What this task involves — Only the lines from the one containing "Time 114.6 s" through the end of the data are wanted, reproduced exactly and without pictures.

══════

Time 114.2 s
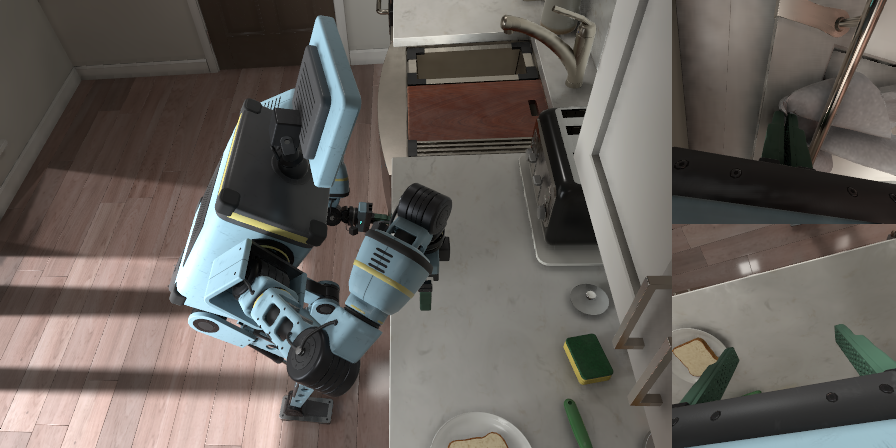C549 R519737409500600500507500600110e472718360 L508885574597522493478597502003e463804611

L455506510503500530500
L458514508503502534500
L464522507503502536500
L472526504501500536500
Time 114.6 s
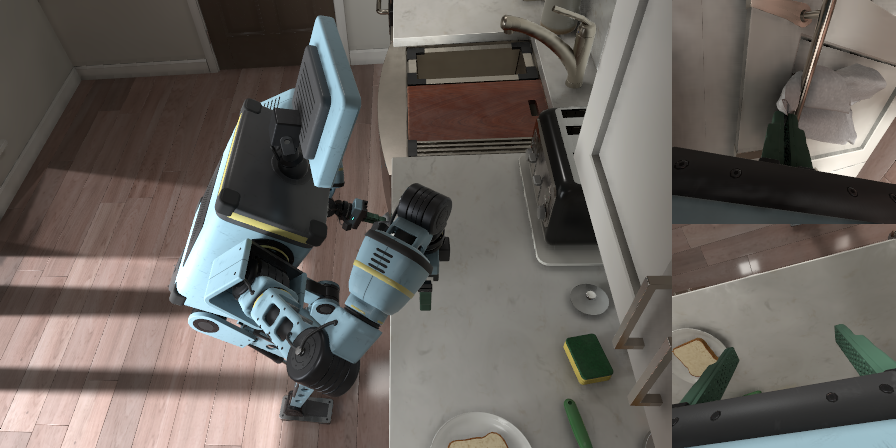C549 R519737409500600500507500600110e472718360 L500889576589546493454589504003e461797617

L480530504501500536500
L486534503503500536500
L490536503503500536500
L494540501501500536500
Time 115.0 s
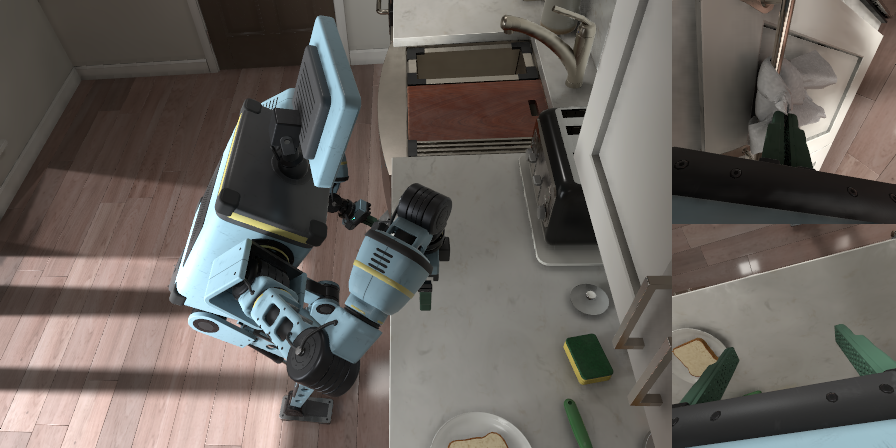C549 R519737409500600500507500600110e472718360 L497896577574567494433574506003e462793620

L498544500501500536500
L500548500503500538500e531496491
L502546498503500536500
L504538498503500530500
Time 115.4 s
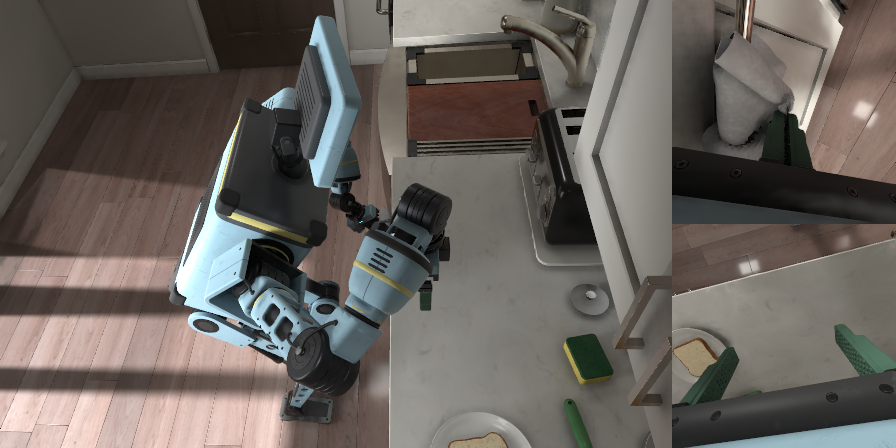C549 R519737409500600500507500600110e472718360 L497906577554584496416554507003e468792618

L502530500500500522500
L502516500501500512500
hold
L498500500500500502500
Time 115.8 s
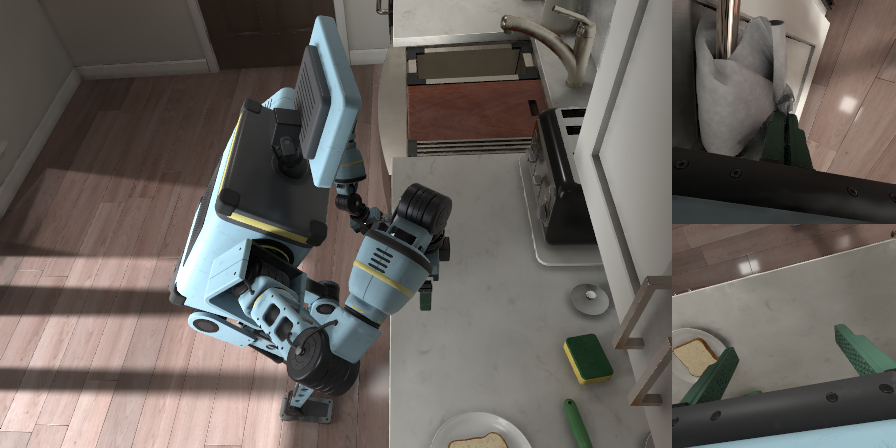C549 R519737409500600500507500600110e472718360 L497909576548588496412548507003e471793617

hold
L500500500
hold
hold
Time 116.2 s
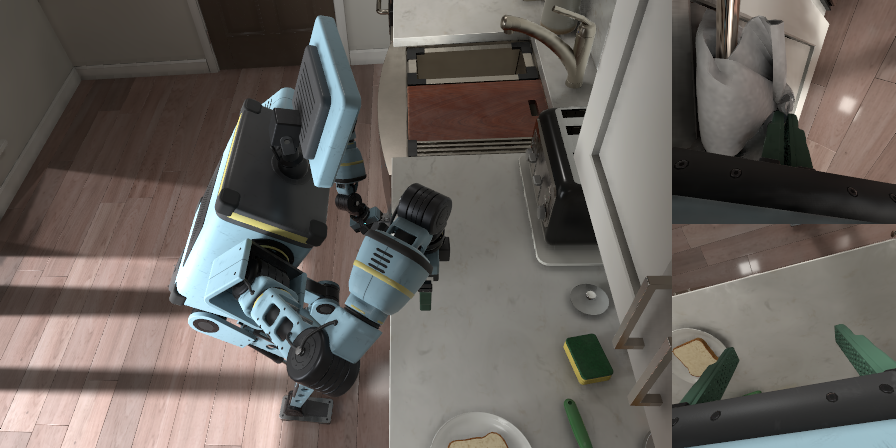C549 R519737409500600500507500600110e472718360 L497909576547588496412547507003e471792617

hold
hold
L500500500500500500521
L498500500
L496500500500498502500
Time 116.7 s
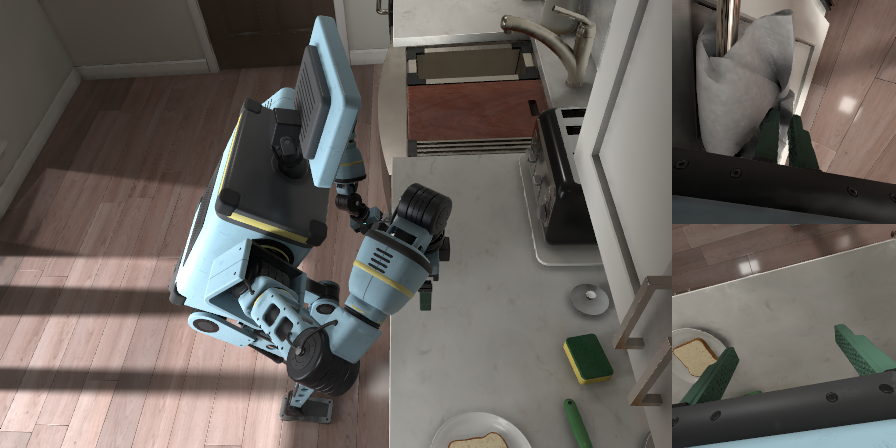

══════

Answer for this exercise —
Time 114.6 s
C549 R519737409500600500507500600110e472718360 L500889576589546493454589504003e461797617

L480530504501500536500
L486534503503500536500
L490536503503500536500
L494540501501500536500
Time 115.0 s
C549 R519737409500600500507500600110e472718360 L497896577574567494433574506003e462793620

L498544500501500536500
L500548500503500538500e531496491
L502546498503500536500
L504538498503500530500
Time 115.4 s
C549 R519737409500600500507500600110e472718360 L497906577554584496416554507003e468792618

L502530500500500522500
L502516500501500512500
hold
L498500500500500502500
Time 115.8 s
C549 R519737409500600500507500600110e472718360 L497909576548588496412548507003e471793617

hold
L500500500
hold
hold
Time 116.2 s
C549 R519737409500600500507500600110e472718360 L497909576547588496412547507003e471792617

hold
hold
L500500500500500500521
L498500500
L496500500500498502500
Time 116.7 s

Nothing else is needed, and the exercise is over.